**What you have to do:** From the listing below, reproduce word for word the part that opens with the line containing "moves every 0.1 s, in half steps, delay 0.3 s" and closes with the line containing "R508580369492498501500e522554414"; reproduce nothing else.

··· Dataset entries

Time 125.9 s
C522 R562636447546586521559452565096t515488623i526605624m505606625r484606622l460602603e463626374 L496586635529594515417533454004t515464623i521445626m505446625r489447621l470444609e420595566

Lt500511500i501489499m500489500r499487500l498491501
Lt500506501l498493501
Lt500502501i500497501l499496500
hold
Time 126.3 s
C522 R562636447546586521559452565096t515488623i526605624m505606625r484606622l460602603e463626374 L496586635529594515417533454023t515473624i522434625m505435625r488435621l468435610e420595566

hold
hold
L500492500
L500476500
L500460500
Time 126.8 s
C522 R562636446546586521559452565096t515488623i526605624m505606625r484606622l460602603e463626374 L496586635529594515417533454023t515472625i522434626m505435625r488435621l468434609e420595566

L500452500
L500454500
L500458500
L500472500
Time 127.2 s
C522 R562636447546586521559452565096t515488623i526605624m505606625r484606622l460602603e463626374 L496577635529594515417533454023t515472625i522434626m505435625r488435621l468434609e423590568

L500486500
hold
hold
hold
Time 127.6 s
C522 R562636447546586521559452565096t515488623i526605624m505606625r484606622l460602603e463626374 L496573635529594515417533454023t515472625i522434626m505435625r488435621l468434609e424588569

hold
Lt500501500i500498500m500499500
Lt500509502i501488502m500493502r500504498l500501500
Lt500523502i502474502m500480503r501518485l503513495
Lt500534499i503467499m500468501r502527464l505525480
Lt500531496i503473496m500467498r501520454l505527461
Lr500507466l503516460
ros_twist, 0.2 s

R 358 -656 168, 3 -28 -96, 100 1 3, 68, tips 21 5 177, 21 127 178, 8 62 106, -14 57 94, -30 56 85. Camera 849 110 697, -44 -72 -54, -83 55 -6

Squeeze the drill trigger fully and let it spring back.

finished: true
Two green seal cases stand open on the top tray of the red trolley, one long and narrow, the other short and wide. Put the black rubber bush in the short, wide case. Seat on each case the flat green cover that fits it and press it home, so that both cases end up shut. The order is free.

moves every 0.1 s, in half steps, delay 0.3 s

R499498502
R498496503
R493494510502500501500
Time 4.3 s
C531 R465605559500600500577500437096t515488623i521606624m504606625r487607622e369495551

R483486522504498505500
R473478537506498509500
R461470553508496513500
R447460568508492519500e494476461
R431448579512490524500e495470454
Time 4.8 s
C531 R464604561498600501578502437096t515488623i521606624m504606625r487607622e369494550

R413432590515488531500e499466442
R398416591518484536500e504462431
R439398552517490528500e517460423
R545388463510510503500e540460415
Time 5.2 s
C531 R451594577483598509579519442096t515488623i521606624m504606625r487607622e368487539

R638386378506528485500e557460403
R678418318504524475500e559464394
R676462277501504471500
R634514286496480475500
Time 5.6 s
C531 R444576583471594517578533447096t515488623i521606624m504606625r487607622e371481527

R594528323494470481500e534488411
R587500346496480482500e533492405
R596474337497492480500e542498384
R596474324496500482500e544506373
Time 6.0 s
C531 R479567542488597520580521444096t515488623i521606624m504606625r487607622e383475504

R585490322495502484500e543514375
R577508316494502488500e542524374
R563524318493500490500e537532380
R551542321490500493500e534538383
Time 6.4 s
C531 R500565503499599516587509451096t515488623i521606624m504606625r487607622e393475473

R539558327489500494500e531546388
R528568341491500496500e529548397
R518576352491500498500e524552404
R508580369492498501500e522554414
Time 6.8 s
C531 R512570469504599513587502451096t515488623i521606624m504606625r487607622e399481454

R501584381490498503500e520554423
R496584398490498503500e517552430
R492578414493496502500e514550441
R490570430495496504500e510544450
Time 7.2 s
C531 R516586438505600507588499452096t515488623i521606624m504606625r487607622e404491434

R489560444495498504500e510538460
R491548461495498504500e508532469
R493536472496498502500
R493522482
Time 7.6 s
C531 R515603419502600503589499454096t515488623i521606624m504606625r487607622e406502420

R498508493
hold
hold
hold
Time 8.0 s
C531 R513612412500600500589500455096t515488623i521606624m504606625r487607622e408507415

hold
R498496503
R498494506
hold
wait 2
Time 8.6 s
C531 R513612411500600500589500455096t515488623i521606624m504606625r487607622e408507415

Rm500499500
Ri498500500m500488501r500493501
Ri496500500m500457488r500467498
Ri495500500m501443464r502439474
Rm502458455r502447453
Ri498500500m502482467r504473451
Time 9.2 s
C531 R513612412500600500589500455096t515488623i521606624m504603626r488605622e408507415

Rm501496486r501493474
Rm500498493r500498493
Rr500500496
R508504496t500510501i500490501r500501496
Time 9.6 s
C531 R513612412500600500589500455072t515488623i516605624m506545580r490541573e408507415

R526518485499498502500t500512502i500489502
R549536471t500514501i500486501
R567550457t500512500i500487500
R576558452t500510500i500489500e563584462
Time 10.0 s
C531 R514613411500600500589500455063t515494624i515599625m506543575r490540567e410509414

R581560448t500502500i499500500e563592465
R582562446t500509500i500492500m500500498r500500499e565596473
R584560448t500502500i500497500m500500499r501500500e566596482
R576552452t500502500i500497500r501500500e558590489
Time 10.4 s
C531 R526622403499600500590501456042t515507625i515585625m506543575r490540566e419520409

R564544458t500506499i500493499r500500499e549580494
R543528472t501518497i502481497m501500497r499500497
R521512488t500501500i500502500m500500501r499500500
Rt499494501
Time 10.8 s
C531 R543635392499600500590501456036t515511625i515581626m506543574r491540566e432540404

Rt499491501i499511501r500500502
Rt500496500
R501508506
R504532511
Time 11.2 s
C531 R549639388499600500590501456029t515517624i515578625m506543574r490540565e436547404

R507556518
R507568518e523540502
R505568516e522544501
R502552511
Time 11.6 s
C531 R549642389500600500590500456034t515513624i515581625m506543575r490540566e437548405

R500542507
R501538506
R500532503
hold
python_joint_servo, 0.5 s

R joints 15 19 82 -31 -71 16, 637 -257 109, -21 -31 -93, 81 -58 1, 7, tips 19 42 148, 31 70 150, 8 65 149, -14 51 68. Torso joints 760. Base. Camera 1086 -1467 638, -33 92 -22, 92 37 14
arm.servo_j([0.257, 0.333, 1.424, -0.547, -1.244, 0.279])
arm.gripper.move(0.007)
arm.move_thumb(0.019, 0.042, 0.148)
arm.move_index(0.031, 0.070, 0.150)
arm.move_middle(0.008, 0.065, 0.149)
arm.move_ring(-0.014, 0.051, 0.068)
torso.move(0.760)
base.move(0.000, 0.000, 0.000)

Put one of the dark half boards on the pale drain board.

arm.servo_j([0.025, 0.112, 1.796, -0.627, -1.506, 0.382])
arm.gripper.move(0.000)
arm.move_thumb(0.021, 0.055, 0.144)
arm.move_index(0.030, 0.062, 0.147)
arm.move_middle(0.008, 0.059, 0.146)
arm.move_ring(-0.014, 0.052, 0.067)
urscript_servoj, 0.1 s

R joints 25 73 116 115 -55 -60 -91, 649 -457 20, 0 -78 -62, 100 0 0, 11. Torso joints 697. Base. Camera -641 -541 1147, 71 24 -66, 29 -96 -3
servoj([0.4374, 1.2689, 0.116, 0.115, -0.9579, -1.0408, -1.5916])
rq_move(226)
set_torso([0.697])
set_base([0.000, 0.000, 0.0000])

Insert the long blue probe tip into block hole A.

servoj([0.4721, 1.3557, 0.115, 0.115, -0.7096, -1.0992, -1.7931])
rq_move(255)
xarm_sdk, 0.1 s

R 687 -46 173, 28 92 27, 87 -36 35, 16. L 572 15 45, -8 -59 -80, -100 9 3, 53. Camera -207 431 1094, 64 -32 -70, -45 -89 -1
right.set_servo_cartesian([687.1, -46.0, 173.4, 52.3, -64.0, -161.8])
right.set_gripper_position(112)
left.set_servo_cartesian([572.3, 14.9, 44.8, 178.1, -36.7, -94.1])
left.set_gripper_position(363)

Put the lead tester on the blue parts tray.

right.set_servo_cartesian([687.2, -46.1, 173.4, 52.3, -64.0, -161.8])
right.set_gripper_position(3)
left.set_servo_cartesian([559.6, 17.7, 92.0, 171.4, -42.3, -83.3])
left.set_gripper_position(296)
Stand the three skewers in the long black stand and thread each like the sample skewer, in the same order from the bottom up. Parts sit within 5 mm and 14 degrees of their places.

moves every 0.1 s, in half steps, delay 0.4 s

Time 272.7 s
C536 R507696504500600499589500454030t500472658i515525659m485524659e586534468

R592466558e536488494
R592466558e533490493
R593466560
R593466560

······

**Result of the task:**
moves every 0.1 s, in half steps, delay 0.3 s

R499498502
R498496503
R493494510502500501500
Time 4.3 s
C531 R465605559500600500577500437096t515488623i521606624m504606625r487607622e369495551

R483486522504498505500
R473478537506498509500
R461470553508496513500
R447460568508492519500e494476461
R431448579512490524500e495470454
Time 4.8 s
C531 R464604561498600501578502437096t515488623i521606624m504606625r487607622e369494550

R413432590515488531500e499466442
R398416591518484536500e504462431
R439398552517490528500e517460423
R545388463510510503500e540460415
Time 5.2 s
C531 R451594577483598509579519442096t515488623i521606624m504606625r487607622e368487539

R638386378506528485500e557460403
R678418318504524475500e559464394
R676462277501504471500
R634514286496480475500
Time 5.6 s
C531 R444576583471594517578533447096t515488623i521606624m504606625r487607622e371481527

R594528323494470481500e534488411
R587500346496480482500e533492405
R596474337497492480500e542498384
R596474324496500482500e544506373
Time 6.0 s
C531 R479567542488597520580521444096t515488623i521606624m504606625r487607622e383475504

R585490322495502484500e543514375
R577508316494502488500e542524374
R563524318493500490500e537532380
R551542321490500493500e534538383
Time 6.4 s
C531 R500565503499599516587509451096t515488623i521606624m504606625r487607622e393475473

R539558327489500494500e531546388
R528568341491500496500e529548397
R518576352491500498500e524552404
R508580369492498501500e522554414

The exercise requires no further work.